ALL Warriors fans look back fondly on Saturday, April 27, 2007, as it was the day John Brain’s Worcester battlers pulled off the ‘great escape’ to survive the dreaded drop.

The atmosphere inside Sixways on that final day of the campaign was something special as the hosts summoned up a tremendous display of heart, courage and sheer bloody-minded determination to beat Saracens 22-7.

Warriors somehow managed to win four of their last six games that term to pull off a remarkable survival bid as they finished a point ahead of relegated Northampton Saints.

However, the 2006-07 season didn’t begin well for Warriors as they lost their first eight outings in a row, before finally getting a ‘W’ on the board by winning 20-17 at Saracens in round nine.

The class of 2013 have matched that unenviable record so far this term and will have to evoke the spirit of 2007 to have a hope of avoiding a second visit to the Championship in the space of three seasons.

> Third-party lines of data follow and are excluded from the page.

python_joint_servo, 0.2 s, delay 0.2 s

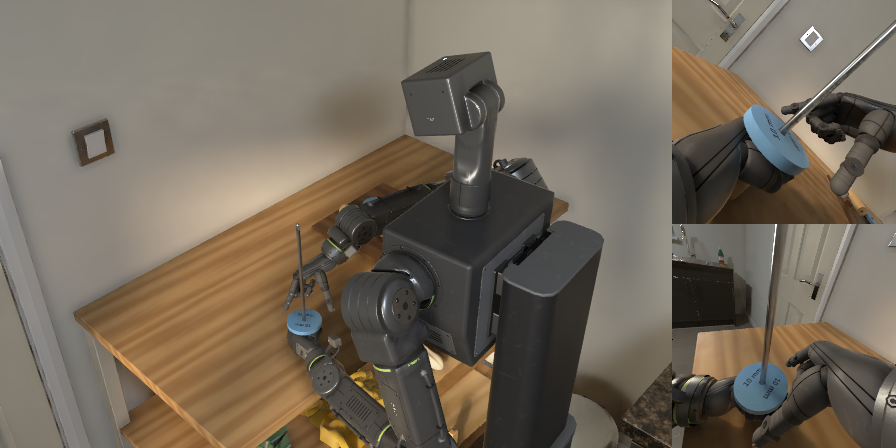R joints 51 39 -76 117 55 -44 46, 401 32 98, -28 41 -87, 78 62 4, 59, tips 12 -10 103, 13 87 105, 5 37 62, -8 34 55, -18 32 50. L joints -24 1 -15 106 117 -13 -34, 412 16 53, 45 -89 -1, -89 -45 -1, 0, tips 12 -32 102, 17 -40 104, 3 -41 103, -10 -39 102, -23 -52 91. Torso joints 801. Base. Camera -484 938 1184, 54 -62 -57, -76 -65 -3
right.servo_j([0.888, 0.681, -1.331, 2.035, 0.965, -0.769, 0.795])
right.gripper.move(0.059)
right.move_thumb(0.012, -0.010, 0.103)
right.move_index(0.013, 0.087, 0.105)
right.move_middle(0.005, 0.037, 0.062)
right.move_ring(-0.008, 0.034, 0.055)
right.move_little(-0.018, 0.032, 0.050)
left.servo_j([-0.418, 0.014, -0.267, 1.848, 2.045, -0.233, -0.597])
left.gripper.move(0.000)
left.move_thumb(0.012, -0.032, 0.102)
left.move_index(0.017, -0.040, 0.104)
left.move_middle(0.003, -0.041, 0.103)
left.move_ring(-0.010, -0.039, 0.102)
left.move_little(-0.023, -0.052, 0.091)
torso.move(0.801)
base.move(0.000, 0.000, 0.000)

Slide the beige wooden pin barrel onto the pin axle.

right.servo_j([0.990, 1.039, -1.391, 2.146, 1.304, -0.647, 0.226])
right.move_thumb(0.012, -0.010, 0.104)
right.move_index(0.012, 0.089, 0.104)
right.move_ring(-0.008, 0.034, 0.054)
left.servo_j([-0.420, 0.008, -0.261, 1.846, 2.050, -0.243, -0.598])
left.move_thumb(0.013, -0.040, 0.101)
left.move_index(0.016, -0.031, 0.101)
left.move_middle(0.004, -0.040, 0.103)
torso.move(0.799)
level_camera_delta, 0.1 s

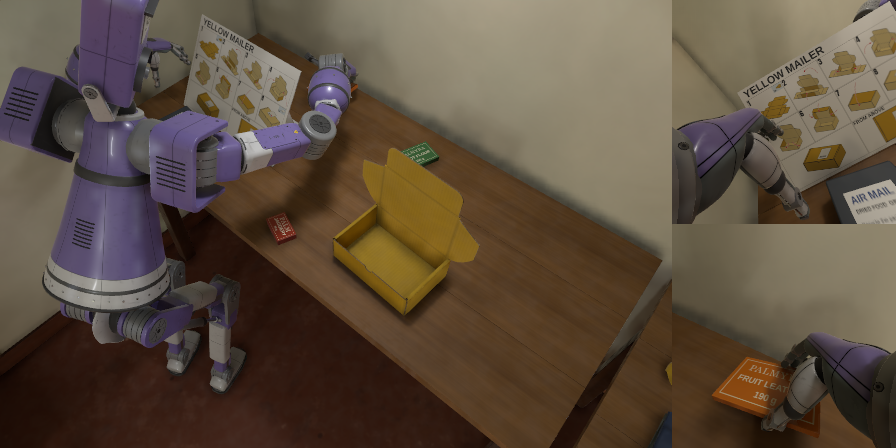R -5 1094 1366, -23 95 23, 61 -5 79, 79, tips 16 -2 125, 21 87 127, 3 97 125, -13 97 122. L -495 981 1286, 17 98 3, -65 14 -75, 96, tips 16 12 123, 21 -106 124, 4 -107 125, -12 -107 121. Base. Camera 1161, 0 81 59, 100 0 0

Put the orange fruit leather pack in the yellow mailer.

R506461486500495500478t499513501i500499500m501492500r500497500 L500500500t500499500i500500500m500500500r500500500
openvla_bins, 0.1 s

While Worcester under the late Brain were little more than workmanlike, they were fiercely committed and never gave an inch, with a set-piece that was feared across the league.

The team that beat Sarries on that day, which has since been etched into Sixways folklore, included a host of Warriors legends, the likes of Tony Windo, Dale Rasmussen, Craig Gillies, Aleki Lutui, Pat Sanderson and Tevita Taumoepeau.

Does Dean Ryan have similar characters in his squad for the younger members to turn to for guidance and inspiration during these tough times? Looking down the current squad list, you’d have to say no.

One day after the ‘great escape’, Brain was unceremoniously sacked with Mike Ruddock being announced as his replacement amid a triumphant fanfare.

Arguably, the club has lurched from one disaster to another since that day with a series of coaching appointments that have all proved damaging in their own ways.

Ruddock persuaded the board to part with vast wedges of cash to bring in ex-international outside-backs of waning powers when it was painfully obvious the big bucks needed to be spent at half-back.

The Grand Slam winner’s three-year reign, which was littered with reports of divisions within the camp and issues with ‘player power’, ultimately ended with relegation.

Richard Hill was brought in as the saviour and he duly delivered promotion in his first season back. However, his time at the club has arguably been the most damaging period in Worcester’s modern history.

The decision to all but disband the thriving Sixways academy to prevent other clubs poaching Worcester’s top young players was so devastatingly short-sided and tantamount to vandalism. The repercussions will be felt for years to come.

For what it’s worth, I truly believe that, in Ryan, Warriors have finally got the right man at the helm.

He is going about repairing the damage done by his predecessors and putting in place robust structures to make sure the mistakes of the past are never repeated.

Nobody concerned with the club wants another season in the Championship, but it is hard to see how that can be avoided at the moment.